By: Anna Majavu
There are 29 different laws that tangle SMMEs up in red tape, according to the Small Business Development Department. “That was an indictment on us, and on the Department of Trade and Industry and on the other departments that work with small business, that the president had to appoint a special office to cut red tape across government,” newly-appointed Small Business Development Deputy Minister Dipuo Peters told the Portfolio Committee on Small Business Development on Wednesday.
Ramaphosa appointed a red tape team in the Presidency in February 2022 with former Sasol chairperson Sipho Nkosi as the red tape champion. The Small Business Development Department has been promising Parliament since around 2015 that it will reduce the amount of red tape that SMMEs face in trying to set up their businesses. “No national strategy ever existed until now to reduce red tape. The field of red tape reduction suffers from a lack of coherence and cohesiveness without any clear guidelines on what we need to achieve,” acting deputy director-general Mojalefa Mohoto told the portfolio committee.

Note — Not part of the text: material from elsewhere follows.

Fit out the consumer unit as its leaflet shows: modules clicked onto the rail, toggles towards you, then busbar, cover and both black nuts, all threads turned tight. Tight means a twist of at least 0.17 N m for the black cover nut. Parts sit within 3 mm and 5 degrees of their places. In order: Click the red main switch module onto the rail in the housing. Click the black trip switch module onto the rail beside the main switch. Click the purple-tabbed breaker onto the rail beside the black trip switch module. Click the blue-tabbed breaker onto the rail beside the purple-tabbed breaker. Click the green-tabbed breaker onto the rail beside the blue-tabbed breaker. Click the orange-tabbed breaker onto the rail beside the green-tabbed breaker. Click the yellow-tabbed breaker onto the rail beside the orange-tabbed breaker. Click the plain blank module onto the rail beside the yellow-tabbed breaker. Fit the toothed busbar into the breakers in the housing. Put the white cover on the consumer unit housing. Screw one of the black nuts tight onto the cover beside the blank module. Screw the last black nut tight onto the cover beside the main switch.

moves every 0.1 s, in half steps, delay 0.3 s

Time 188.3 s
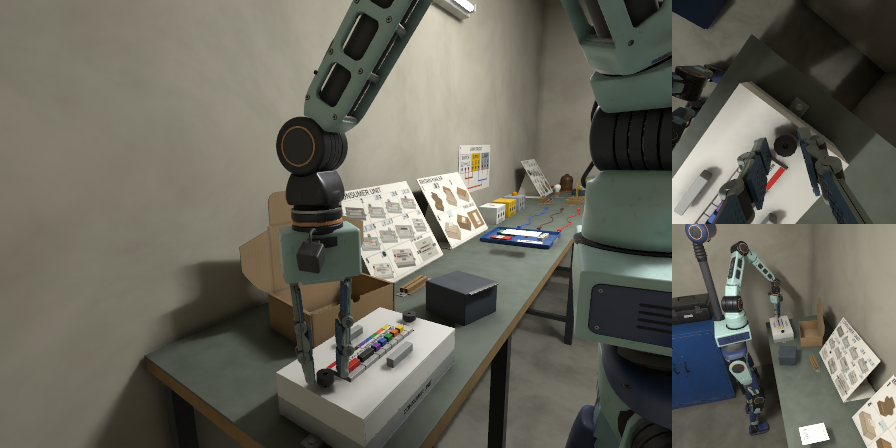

Mohoto said that the department was now planning to reform the 29 laws that hindered SMMEs. Meanwhile, some provinces had already made progress, he said. Gauteng was able to pay invoices from SMMEs within 15 days and had also reduced the time it took to grant taxi licences, while the Western Cape had set up digital channels for businesses to apply for all the permits they needed online. KwaZulu-Natal was also making progress, Mohoto said, by setting up a system to resolve complaints about licence delays from small businesses.
The department also wanted municipalities to grant informal traders licences within a certain timeframe, and if they failed to do so, the traders would be deemed to have secured a licence and would be allowed to trade without having their goods confiscated. Mohoto said the department was also looking into high business licence fees levied by municipalities. “The range is so wide and, in some cases, the costs become a barrier,” Mohoto said.
Director-general Lindokuhle Mkhumane said the department aimed to have all business licences issued online “to minimise human involvement” after hearing that some councillors were issuing licences from their homes during the Covid-19 pandemic. But ANC MP Faiez Jacobs said the presentation was “very generic” and lacked deadlines “South Africans are really good at establishing task teams and describing the problem but if our lives were dependent on it, we should have sorted out red tape long ago,” said Jacobs. The department is due to table an action plan on red tape reduction to Cabinet by 31 March.